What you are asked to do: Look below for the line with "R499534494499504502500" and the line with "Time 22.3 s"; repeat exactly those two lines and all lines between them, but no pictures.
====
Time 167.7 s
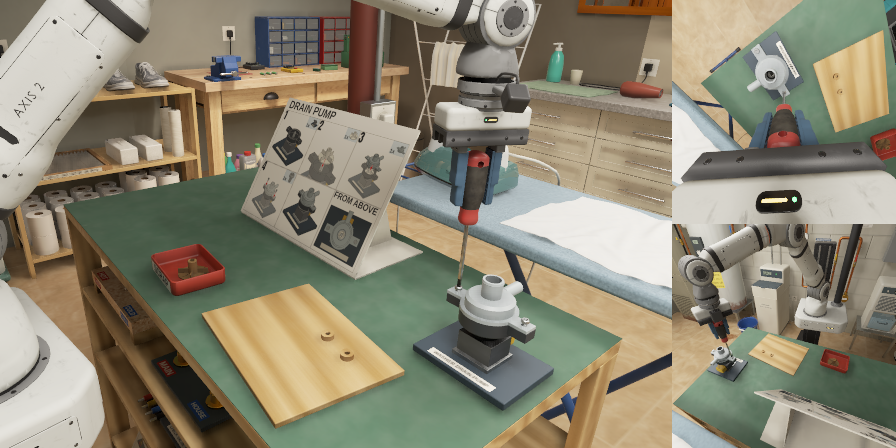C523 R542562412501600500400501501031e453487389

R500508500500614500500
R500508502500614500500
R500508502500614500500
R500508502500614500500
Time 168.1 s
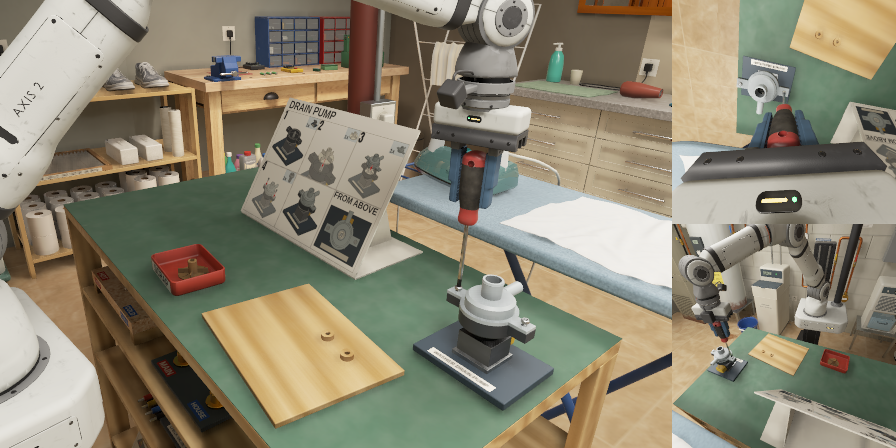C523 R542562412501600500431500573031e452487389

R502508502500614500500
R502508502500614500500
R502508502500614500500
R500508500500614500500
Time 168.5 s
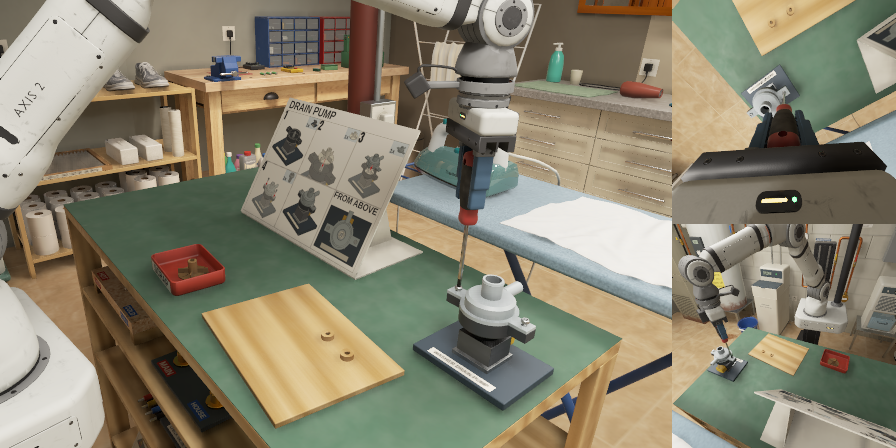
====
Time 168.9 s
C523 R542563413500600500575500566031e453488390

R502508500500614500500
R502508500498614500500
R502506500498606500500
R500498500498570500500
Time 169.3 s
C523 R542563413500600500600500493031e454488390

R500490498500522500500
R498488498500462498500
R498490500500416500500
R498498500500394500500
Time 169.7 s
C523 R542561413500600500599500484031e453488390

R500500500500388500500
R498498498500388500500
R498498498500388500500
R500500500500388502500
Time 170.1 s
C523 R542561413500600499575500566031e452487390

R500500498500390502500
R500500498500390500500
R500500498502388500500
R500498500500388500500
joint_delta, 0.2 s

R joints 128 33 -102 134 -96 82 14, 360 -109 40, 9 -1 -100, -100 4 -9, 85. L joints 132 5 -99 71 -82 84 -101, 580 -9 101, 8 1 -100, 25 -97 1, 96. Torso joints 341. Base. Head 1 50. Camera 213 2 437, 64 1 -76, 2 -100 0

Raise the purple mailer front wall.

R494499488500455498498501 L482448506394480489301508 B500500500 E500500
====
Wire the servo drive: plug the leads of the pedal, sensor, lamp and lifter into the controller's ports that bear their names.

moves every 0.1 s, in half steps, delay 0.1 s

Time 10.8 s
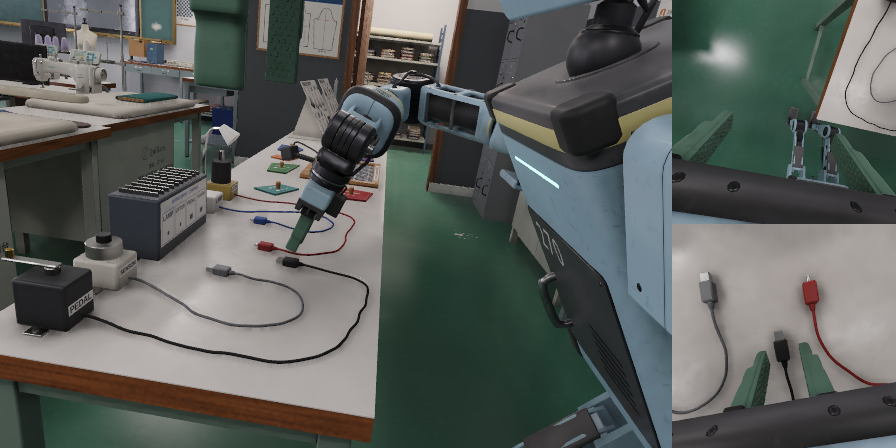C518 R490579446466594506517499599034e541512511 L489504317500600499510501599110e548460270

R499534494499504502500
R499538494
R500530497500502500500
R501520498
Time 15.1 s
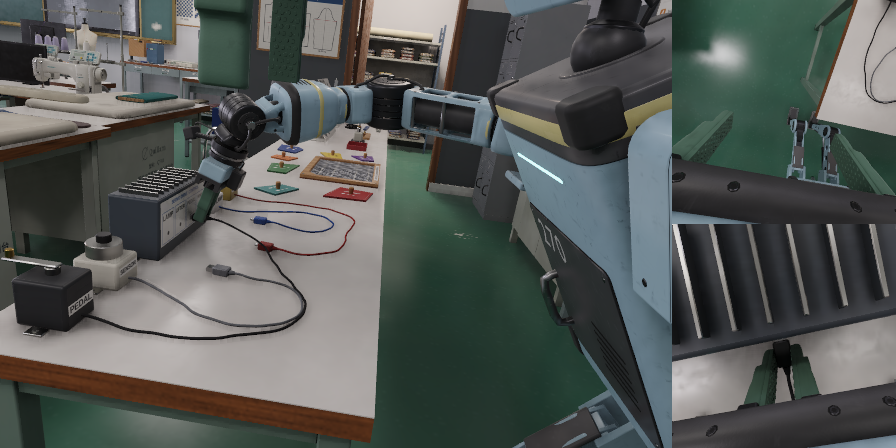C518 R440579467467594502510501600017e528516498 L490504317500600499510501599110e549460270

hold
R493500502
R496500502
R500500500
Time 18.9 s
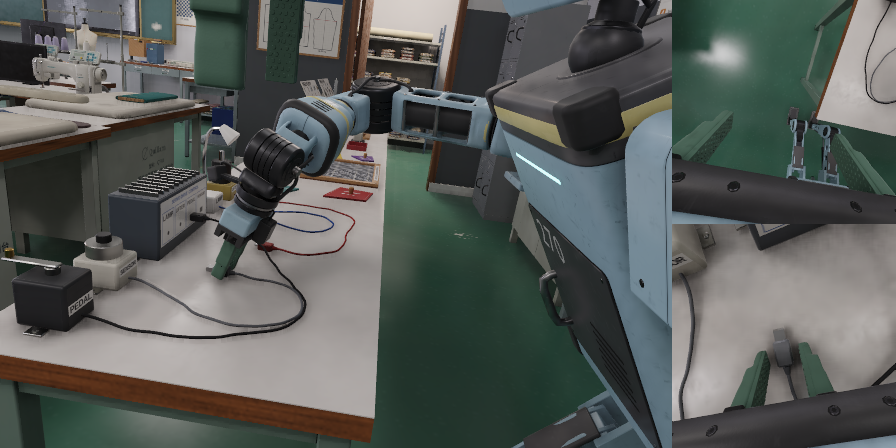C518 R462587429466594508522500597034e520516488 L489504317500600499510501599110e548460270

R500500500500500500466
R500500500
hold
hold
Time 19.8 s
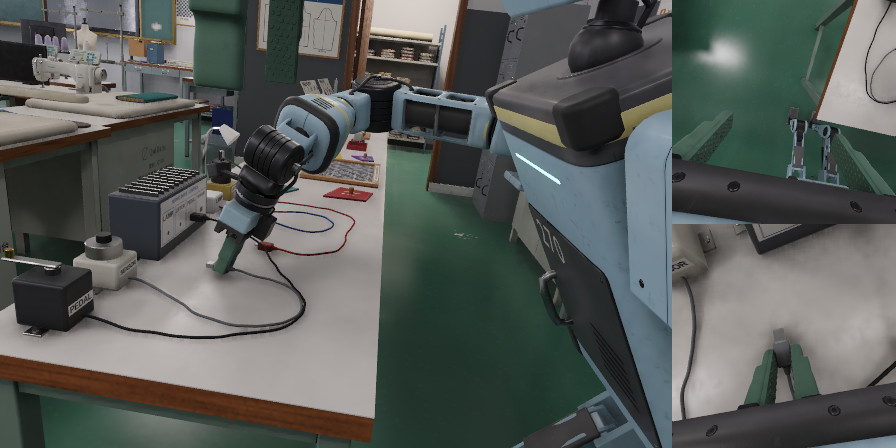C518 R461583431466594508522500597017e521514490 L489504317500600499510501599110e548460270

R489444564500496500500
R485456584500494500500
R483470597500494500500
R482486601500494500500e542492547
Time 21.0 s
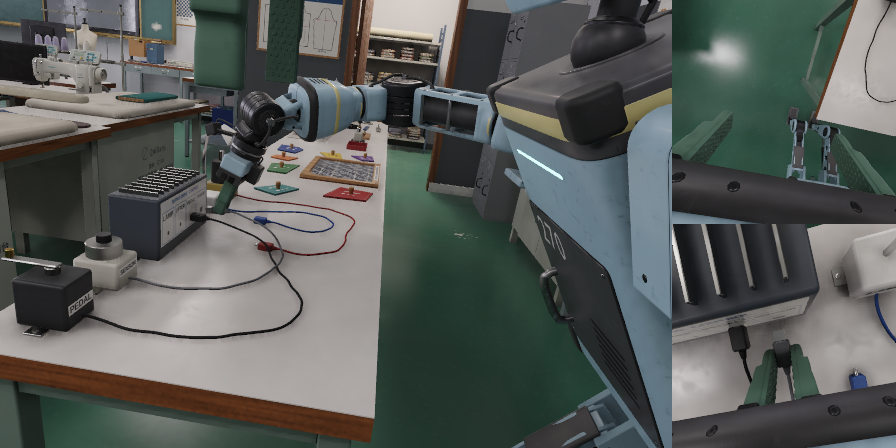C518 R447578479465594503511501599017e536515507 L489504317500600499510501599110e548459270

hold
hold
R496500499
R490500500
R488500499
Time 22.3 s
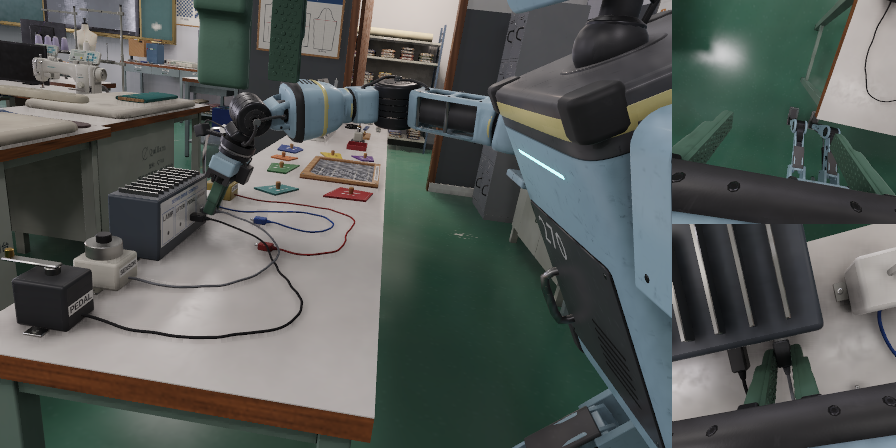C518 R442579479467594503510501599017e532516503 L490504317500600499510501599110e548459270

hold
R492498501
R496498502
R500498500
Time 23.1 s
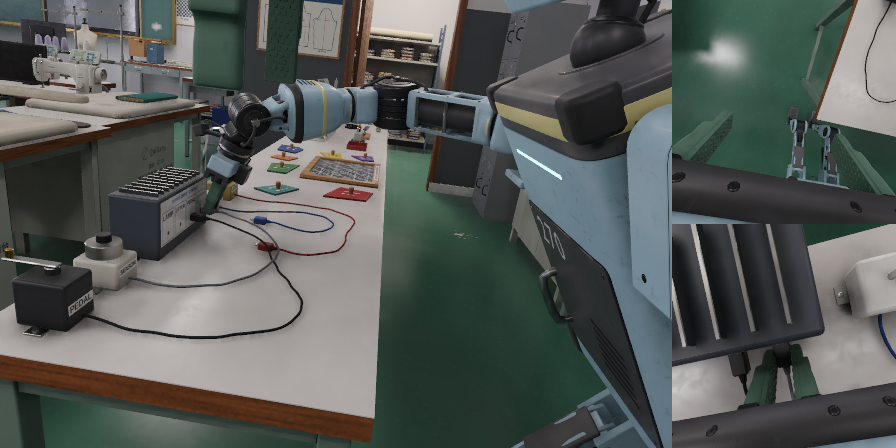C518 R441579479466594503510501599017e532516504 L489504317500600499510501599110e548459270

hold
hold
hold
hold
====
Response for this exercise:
R499534494499504502500
R499538494
R500530497500502500500
R501520498
Time 15.1 s
C518 R440579467467594502510501600017e528516498 L490504317500600499510501599110e549460270

hold
R493500502
R496500502
R500500500
Time 18.9 s
C518 R462587429466594508522500597034e520516488 L489504317500600499510501599110e548460270

R500500500500500500466
R500500500
hold
hold
Time 19.8 s
C518 R461583431466594508522500597017e521514490 L489504317500600499510501599110e548460270

R489444564500496500500
R485456584500494500500
R483470597500494500500
R482486601500494500500e542492547
Time 21.0 s
C518 R447578479465594503511501599017e536515507 L489504317500600499510501599110e548459270

hold
hold
R496500499
R490500500
R488500499
Time 22.3 s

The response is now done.